Peu d’informations sur les débuts de Lorck nous sont parvenues. Selon ses propres dires, il avait été formé par un orfèvre de Lübeck qui lui apprit l’art de la gravure et de l’eau-forte. Après de brefs séjours à Nuremberg et Augsbourg, Lorck voyagea en Italie et dans les Pays-Bas. En 1555, il se rendit à Constantinople avec la suite du diplomate néerlandais Ogier Ghiselin de Busbecq (1522–1592), ambassadeur du Saint-Empire. Il fixa ses impressions de l’Empire ottoman dans des dessins, probablement dans l’intention de les publier plus tard sous forme d’illustrations dans une étude sur les coutumes turques. Bien que cette « publication turque » soit restée inachevée, les dessins et gravures réalisées d’après ceux-ci constituent une source d’information précieuse sur la société turco-ottomane contemporaine7.

Nora Belmadani

1Erik Fischer, Melchior Lorck, Copenhague, 2009, vol. I, p. 75. L’influence d’Albrecht Dürer (1471–1528) est présente dès les premières œuvres gravées de Lorck, datant des années 1540. De 1546 date une copie en sens inverse du Saint Jérôme au désert (Bartsch n° 59 ; Fischer n° 1546,1). Pour son portrait de Martin Luther (1483–1546), daté 1548, Lorck semble s’être inspiré du célèbre portrait d’Érasme (vers 1466/1449–1536) par Dürer (Bartsch n° 107 ; Fischer n° 1548,1).

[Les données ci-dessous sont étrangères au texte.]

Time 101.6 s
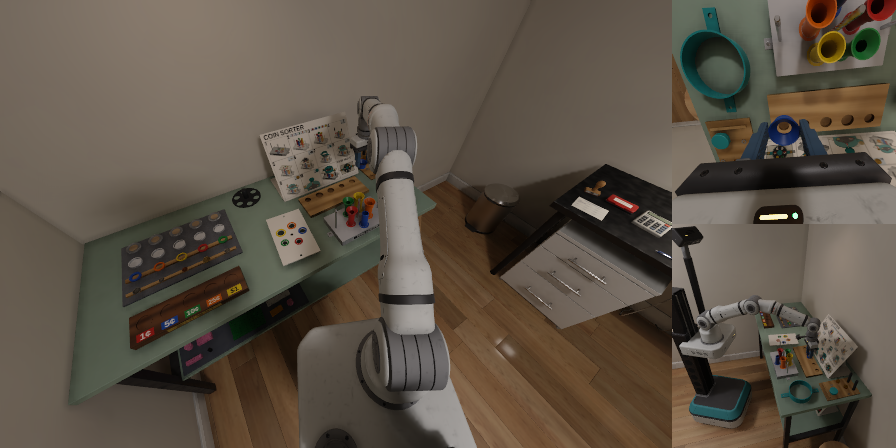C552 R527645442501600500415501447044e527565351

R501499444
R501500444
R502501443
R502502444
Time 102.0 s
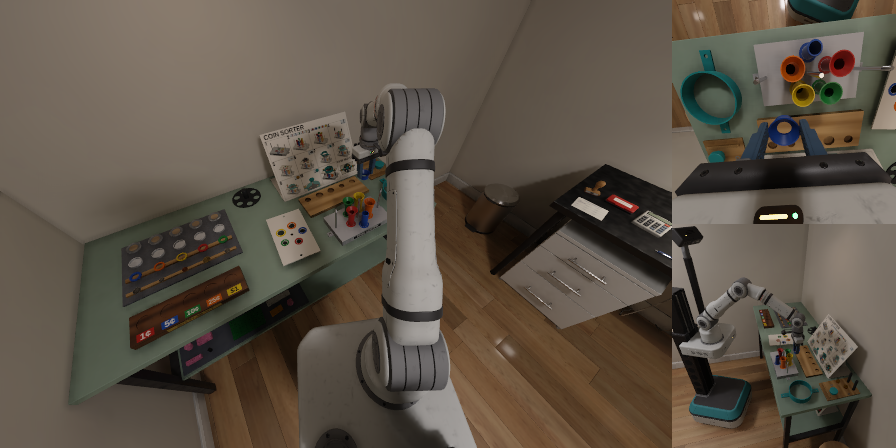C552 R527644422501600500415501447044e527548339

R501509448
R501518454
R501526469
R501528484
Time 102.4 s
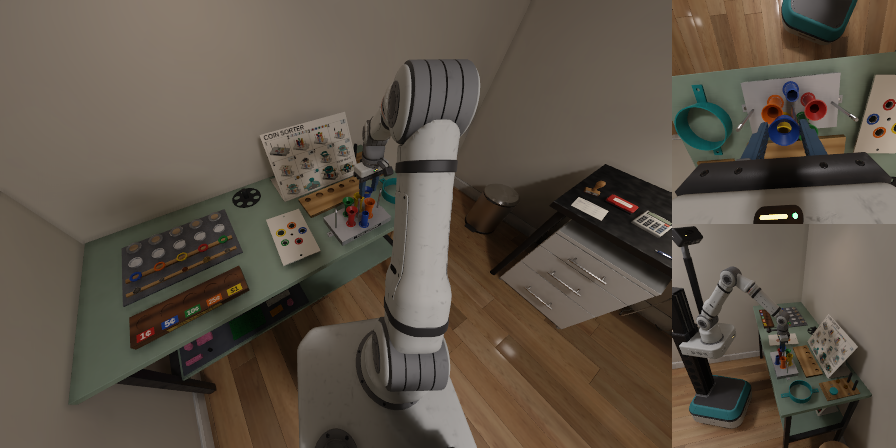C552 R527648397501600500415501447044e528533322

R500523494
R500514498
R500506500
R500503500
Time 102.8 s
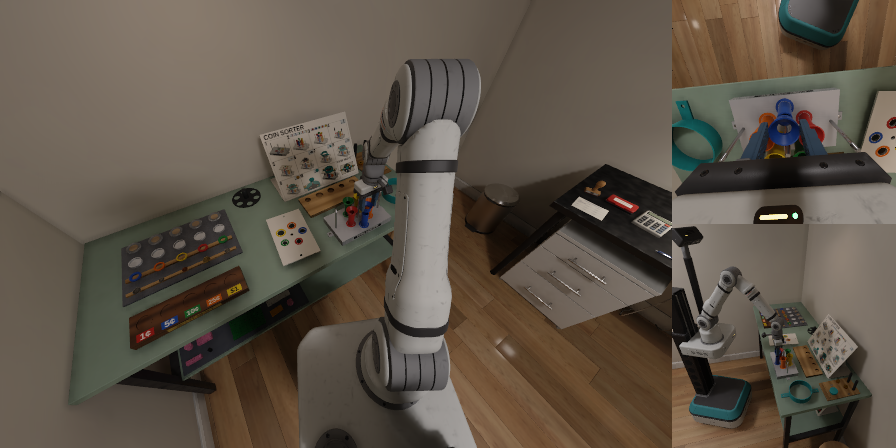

2Il est possible que Lorck ait été présent à Nuremberg dès 1549. L’artiste peut y être localisé avec certitude en 1550-1551, sur la base d’inscriptions manuscrites sur quelques gravures et dessins qui mentionnent l’année et le lieu ; voir Fischer 2009, op. cit. (note 1), vol. I, p. 75.

3Dürer avait probablement lui-même commandé le portrait en médaillon à Schwarz ; voir Giulia Bartrum, Albrecht Dürer and his Legacy. The Graphic Work of a Renaissance Artist, cat. exp. Londres (The British Museum), 2002, n° 7. Un spécimen en bronze se trouve à Londres, The British Museum, inv. 1875,1004.11.

4Albrecht Dürer, Autoportrait à vingt-huit ans, portant un manteau avec col en fourrure, 1500, Munich, Alte Pinakothek, inv. 537.

5« Comme celui à qui les déesses apolloniques ont accordé leurs dons, / comme celui que la sage Minerve a fait sortir de son giron. / Tel il était, beau de visage et de cheveux, / il vécut cinq ans multipliés par dix plus six. / Sur l’effigie d’Albrecht Dürer. », d’après la traduction anglaise publiée dans Bartrum 2002, op. cit. (note 3), n° 14.

6Parmi les copies du XVIe siècle mentionnées dans Robert Zijlma, Hollstein’s German Engravings, Etchings and Woodcuts 1400-1700, Amsterdam, 1978, vol. XXII, p. 196, au n° 21 comme d’après l’estampe de Lorck, trois semblent plutôt reproduire le médaillon de Schwarz. Une quatrième, également circulaire, paraît combiner des éléments de ce dernier de la gravure de Lorck.

7Entre 1565 et 1576, 128 gravures sur bois basées sur les dessins de Lorck ont été réalisées. La publication est restée inachevée ; néanmoins, une version abrégée fut publiée à Anvers en 1574. Pour la genèse de la « publication turque », voir Fischer 2009, op. cit. (note 1), vol. I, p. 130-138, vol. III, p. 7-20.